Fit all scale parameters.

If fcalc is not provided, computes it from the internal model.

Parameters:

fcalc (torch.Tensor, optional) – Calculated structure factors. If None, computed from model.

screen_solvent_params(fcalc=None, steps=15, use_low_res_weighting=True, low_res_cutoff=5.0, fit_on_low_res_only=True, low_res_limit=3.5)

Screen solvent parameters using grid search.

If fcalc is not provided, computes it from the internal model.

Parameters:

• fcalc (torch.Tensor, optional) – Calculated structure factors. If None, computed from model.

• steps (int, default 15) – Number of grid points for each parameter.

• use_low_res_weighting (bool, default True) – If True, weight low-resolution reflections more heavily.

• low_res_cutoff (float, default 5.0) – Resolution cutoff for weighting in Angstroms.

• fit_on_low_res_only (bool, default True) – If True, fit using only low-resolution reflections.

• low_res_limit (float, default 3.5) – Resolution limit for low-res only fitting in Angstroms.

refine_lbfgs(fcalc=None, nsteps=3, lr=1.0, max_iter=200, history_size=10, verbose=True)

Refine scale parameters using LBFGS optimizer.

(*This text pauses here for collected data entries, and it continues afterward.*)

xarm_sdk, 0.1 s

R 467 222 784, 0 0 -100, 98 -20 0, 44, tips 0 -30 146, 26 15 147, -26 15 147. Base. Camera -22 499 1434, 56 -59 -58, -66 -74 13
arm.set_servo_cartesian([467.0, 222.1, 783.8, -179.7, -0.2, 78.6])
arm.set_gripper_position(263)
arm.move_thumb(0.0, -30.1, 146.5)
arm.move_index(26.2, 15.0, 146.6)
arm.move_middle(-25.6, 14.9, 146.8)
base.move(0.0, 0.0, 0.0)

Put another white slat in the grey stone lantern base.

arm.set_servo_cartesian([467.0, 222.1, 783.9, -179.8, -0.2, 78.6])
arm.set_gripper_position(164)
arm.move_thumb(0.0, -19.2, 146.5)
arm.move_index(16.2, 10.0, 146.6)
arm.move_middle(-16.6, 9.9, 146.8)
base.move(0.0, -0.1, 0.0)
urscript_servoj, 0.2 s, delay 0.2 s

If fcalc is not provided, computes it from the internal model.

Parameters:

• fcalc (torch.Tensor, optional) – Calculated structure factors. If None, computed from model.

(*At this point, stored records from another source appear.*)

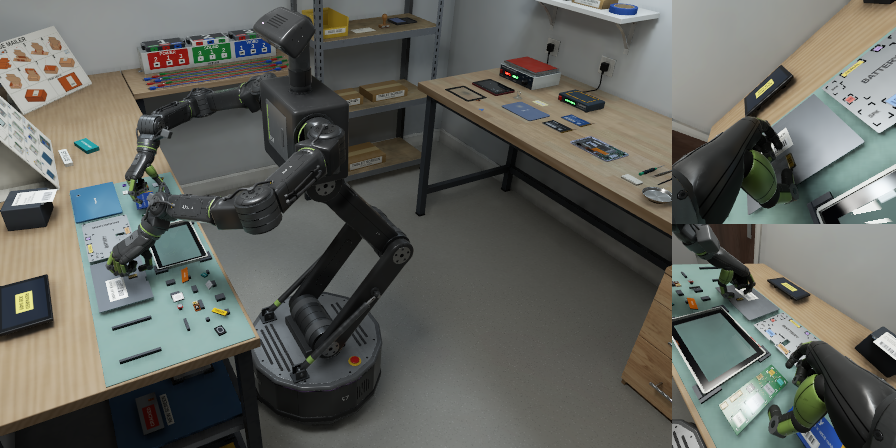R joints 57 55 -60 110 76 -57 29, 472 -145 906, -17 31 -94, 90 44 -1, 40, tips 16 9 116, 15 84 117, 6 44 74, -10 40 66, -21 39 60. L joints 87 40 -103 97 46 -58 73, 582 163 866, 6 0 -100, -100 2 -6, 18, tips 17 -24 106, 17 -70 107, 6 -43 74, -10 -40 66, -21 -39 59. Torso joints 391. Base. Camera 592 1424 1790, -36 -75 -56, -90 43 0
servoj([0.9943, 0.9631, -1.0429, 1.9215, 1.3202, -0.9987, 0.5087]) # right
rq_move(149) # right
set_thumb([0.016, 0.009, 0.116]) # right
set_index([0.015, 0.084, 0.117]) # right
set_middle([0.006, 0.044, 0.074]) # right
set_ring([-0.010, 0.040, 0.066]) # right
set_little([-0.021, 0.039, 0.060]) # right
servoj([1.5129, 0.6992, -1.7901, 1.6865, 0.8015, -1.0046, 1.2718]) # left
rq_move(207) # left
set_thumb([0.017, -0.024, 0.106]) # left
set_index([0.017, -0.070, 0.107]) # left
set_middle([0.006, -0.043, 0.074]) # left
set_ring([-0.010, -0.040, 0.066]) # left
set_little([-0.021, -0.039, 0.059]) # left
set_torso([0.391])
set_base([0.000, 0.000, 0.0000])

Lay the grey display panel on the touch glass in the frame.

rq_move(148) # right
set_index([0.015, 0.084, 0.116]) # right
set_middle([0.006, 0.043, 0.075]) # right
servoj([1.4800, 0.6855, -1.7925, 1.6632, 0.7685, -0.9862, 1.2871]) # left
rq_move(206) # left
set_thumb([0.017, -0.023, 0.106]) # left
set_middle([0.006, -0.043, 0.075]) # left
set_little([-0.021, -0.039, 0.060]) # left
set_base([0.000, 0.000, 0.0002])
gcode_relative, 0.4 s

• nsteps (int, default 3) – Number of LBFGS steps.

• lr (float, default 1.0) – Learning rate (typically 1.0 for LBFGS).

• max_iter (int, default 200) – Maximum iterations per line search.

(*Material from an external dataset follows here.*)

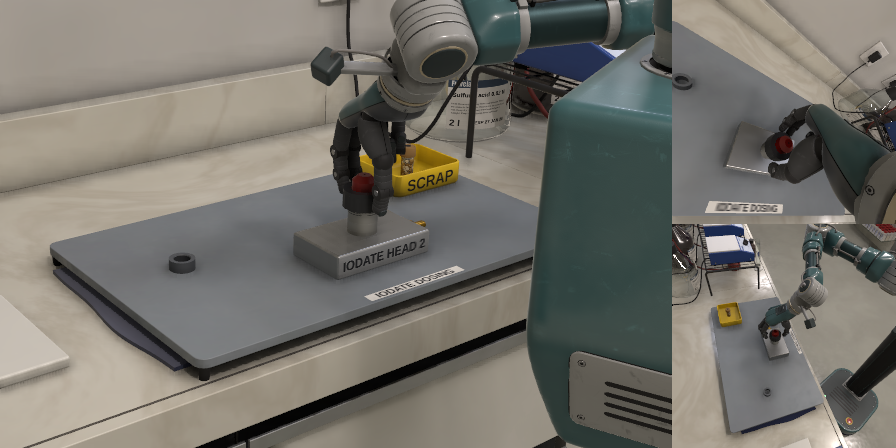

• history_size (int, default 10) – Number of previous gradients to store for Hessian approximation.

• verbose (bool, default True) – Print progress information.

Returns:

Dictionary with refinement metrics.

Return type:

dict

rfactor(fcalc=None)

Calculate R-factors.

If fcalc is not provided, computes it from the internal model.

Parameters:

fcalc (torch.Tensor, optional) – Calculated structure factors. If None, computed from model.

Returns:

R-work and R-free values.

Return type:

tuple

bin_wise_rfactor(fcalc=None)

Calculate bin-wise R-factors.

If fcalc is not provided, computes it from the internal model.

Parameters:

fcalc (torch.Tensor, optional) – Calculated structure factors. If None, computed from model.

Returns:

• mean_res_per_bin (torch.Tensor) – Mean resolution per bin.

• rwork_per_bin (torch.Tensor) – R-work per bin.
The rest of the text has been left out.